Walked to-day (the east wind sharper than ever) to the church at Avon, where Monaldeschi lies, under the bénitier. The crime for which Christina murdered him was never precisely known; but it was hinted that he had been a favoured and then fickle lover. Taking the right road through the park, and along the canal made by Henry the Fourth, it is hardly distant the quarter of a league it is called; we took the wrong and a much longer way. The little old edifice was built in the tenth century, and stands at the end of the unpaved dirty village. A washerwoman and a dozen children came to see what we wanted. We wanted to get into the locked-up church, and were desired to apply at the seminary, which is nearly opposite. The porter issued with the key. He was the roundest, merriest, ugliest, piece of human nature imaginable; I should think he acted cook as well as porter, and he is quite out of keeping with the spot where he stood. With its low gloomy arches, and damp irregular pavement of worn tombstones, it seems the fitting place for the hurried interment of a murdered man, in the dusk of a winter’s evening. One of the flags of the choir is marked with the fleurs-de-lis, and a half-effaced figure; below is the heart of Philip le Bel’s queen, who died here about 1304. Two old painted windows light the church dimly; near the entrance door, just in front of the antique vessel for holy water, is the narrow stone inscribed with ancient letters, “Ci gît Monaldexi.” The porter told a strange story.

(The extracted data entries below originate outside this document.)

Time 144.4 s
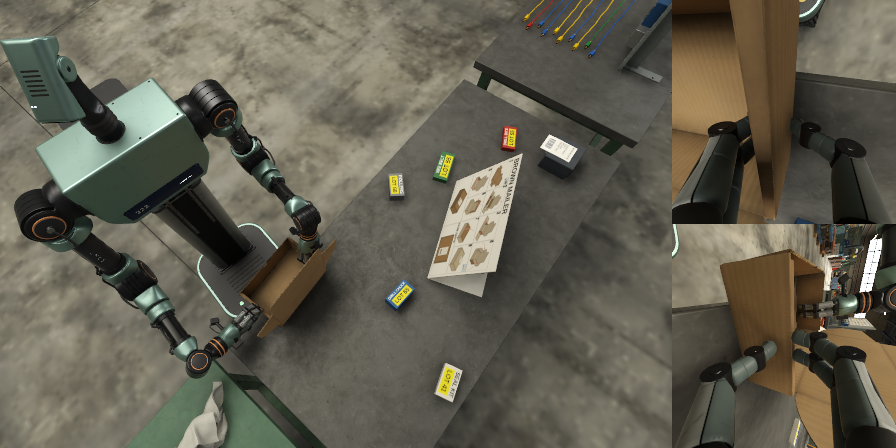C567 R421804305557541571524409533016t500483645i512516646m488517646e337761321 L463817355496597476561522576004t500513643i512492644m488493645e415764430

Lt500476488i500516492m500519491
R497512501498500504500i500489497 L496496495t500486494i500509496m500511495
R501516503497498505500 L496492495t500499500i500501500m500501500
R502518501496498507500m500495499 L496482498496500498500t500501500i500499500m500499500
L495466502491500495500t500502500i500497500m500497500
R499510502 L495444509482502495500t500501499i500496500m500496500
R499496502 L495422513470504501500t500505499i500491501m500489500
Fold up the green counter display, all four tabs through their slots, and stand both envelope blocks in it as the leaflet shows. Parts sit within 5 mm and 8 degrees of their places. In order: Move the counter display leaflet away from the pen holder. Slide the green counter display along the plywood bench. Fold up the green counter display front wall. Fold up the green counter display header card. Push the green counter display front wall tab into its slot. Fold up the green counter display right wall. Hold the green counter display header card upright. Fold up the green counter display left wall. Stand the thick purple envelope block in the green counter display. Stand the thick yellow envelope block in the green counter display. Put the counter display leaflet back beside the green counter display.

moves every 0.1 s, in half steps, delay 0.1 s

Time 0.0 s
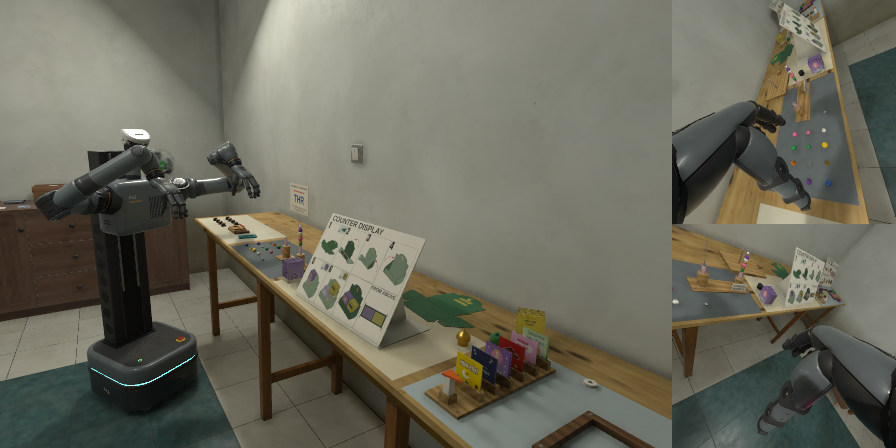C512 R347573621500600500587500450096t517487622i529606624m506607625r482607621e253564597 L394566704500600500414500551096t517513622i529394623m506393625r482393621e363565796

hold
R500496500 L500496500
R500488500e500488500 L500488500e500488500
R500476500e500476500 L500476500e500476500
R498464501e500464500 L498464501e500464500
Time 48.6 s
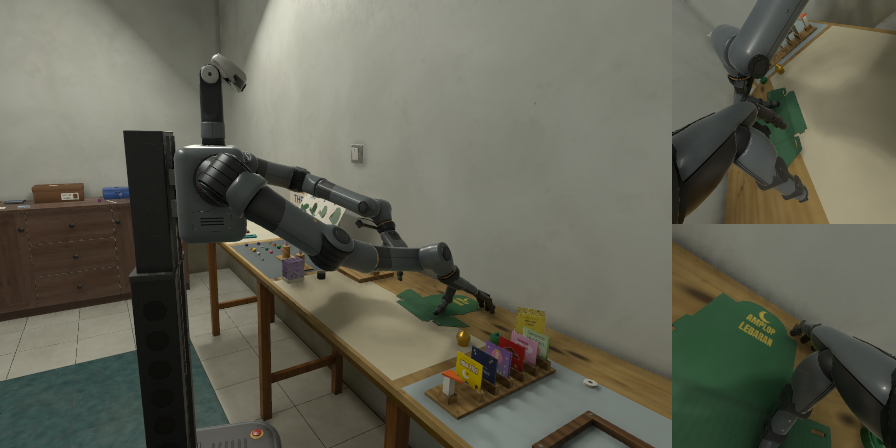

Three years since, (the village church being then always left open,) a party of Englishmen came to visit it. They arrived with a number of workmen, hired in the cottages, and whom they had paid beforehand, and liberally, for the work to be done. By their employers’ order these men opened the grave, to take possession of the skeleton, for the English gentlemen asserted that Monaldeschi was their relation. The curé had been absent, but returned during this extraordinary operation, and flew to forbid sacrilege! The workmen ceased, but they had been so diligent that the bones were already uncovered, and the Englishmen insisted on carrying them away; and, despite of the curé, held the skull fast. Finding his remonstrances useless, the priest hurried away, and returned with some gens-d’armes, when the skull was replaced in the coffin.
The Englishmen were allowed to depart. They had cracked, in their labour, the grave-stone, and crumbled a good many of those beside it; a large square of brick-work replaces them. “Since then,” the porter said, winking at us, as if he fancied we too had some design on the bones he guards, “when strangers are curious, I accompany them, and we keep the church locked.”